On-the-Fly Full Hessian Kernel Calculations Based upon Seismic-Wave Simulations

Full waveform inversion or adjoint tomography has routinely been performed to image the internal structure of the Earth at high resolution. This is typically done using the Fréchet kernels and the approximate Hessian or the approximate inverse Hessian because of the high-computational cost of computing and storing the full Hessian. Alternatively, the full Hessian kernels can be used to improve inversion resolutions and convergence rates, as well as possibly to mitigate interparameter trade-offs. The storage requirements of the full Hessian kernel calculations can be reduced by compression methods, but often at a price of accuracy depending on the compression factor. Here, we present open-source codes to compute both Fréchet and full Hessian kernels on the fly in the computer random access memory (RAM) through simultaneously solving four wave equations, which we call Quad Spectral-Element Method (QuadSEM).
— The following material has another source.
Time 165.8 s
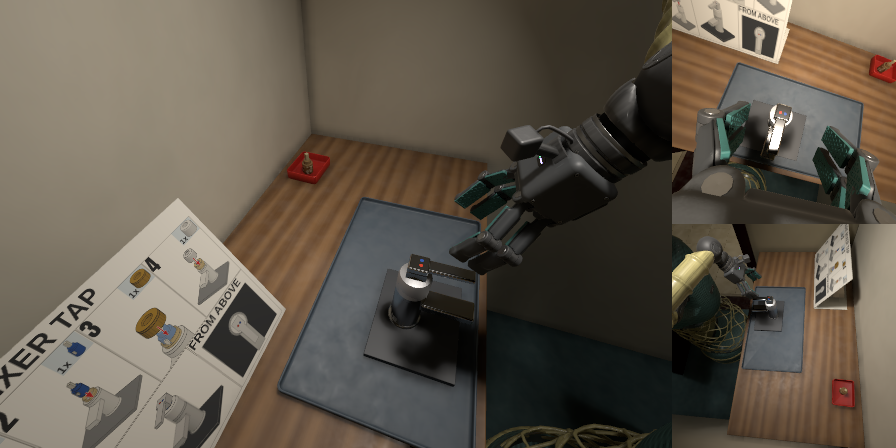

By recomputing two forward fields at the same time that two adjoint fields are calculated during the adjoint simulation, QuadSEM constructs the full Hessian kernels using the exact forward and adjoint fields. In addition, we also implement an alternative approach based on the classical wavefield storage method (WSM), which stores forward wavefields every kth (k≥1) timestep during the forward simulation and reads required fields back into memory during the adjoint simulation for kernel construction. Both Fréchet and full Hessian kernels can be computed simultaneously through the QuadSEM or the WSM code, only doubling the computational cost compared with the computation of Fréchet kernels alone. Compared with WSM, QuadSEM can reduce the disk space and input/output cost by three orders of magnitude in the presented examples that use 15,000 timesteps. Numerical examples are presented to demonstrate the functionality of the methods, and the computer codes are provided with this contribution.